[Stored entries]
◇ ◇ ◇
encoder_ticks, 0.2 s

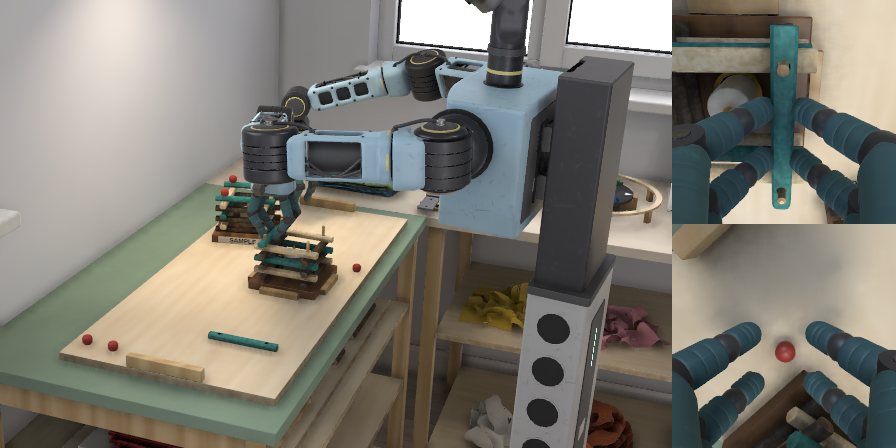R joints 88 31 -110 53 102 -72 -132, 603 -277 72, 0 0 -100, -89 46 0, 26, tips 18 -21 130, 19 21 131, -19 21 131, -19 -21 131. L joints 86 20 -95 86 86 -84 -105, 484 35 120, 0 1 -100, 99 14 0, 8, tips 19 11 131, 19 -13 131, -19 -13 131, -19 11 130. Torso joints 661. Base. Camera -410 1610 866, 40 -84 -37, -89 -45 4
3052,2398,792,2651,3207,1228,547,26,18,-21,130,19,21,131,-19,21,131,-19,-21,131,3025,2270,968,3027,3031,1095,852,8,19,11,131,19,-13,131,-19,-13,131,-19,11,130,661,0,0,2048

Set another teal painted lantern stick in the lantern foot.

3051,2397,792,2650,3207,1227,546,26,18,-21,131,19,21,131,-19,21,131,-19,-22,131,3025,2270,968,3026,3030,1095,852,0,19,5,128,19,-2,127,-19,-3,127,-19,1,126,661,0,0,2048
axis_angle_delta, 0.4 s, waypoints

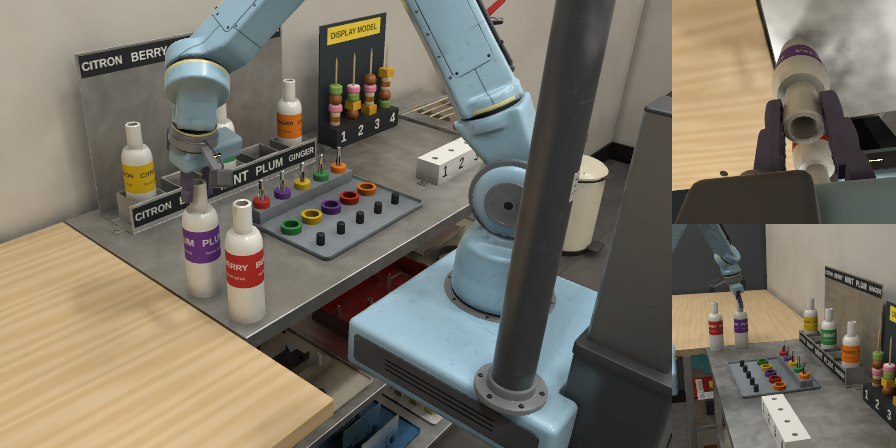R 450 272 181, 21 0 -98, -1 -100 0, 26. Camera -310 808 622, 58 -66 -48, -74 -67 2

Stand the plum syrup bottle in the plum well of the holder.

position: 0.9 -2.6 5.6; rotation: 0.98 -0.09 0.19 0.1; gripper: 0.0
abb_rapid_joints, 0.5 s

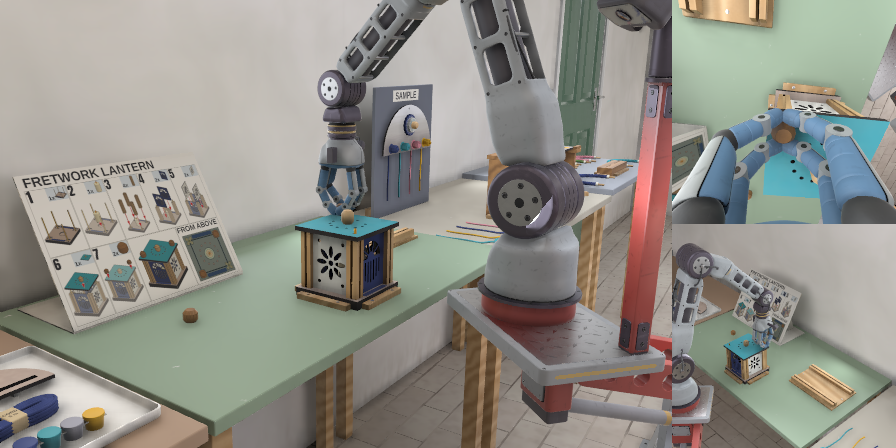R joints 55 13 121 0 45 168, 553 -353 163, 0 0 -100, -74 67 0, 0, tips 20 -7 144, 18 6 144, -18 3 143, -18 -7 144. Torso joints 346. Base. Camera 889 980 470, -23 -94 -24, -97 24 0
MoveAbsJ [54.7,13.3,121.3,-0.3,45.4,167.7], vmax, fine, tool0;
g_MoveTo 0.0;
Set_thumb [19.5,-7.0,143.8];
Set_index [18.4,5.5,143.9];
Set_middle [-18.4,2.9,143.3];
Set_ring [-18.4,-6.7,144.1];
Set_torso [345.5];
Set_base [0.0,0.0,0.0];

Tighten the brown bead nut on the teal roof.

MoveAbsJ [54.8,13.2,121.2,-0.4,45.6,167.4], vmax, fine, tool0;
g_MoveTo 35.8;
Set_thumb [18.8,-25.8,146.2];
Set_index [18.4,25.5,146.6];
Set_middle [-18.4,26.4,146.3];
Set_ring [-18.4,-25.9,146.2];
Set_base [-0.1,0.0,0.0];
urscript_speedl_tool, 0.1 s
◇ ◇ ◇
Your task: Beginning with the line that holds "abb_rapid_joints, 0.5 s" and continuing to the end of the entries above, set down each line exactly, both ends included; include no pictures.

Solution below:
abb_rapid_joints, 0.5 s

R joints 55 13 121 0 45 168, 553 -353 163, 0 0 -100, -74 67 0, 0, tips 20 -7 144, 18 6 144, -18 3 143, -18 -7 144. Torso joints 346. Base. Camera 889 980 470, -23 -94 -24, -97 24 0
MoveAbsJ [54.7,13.3,121.3,-0.3,45.4,167.7], vmax, fine, tool0;
g_MoveTo 0.0;
Set_thumb [19.5,-7.0,143.8];
Set_index [18.4,5.5,143.9];
Set_middle [-18.4,2.9,143.3];
Set_ring [-18.4,-6.7,144.1];
Set_torso [345.5];
Set_base [0.0,0.0,0.0];

Tighten the brown bead nut on the teal roof.

MoveAbsJ [54.8,13.2,121.2,-0.4,45.6,167.4], vmax, fine, tool0;
g_MoveTo 35.8;
Set_thumb [18.8,-25.8,146.2];
Set_index [18.4,25.5,146.6];
Set_middle [-18.4,26.4,146.3];
Set_ring [-18.4,-25.9,146.2];
Set_base [-0.1,0.0,0.0];
urscript_speedl_tool, 0.1 s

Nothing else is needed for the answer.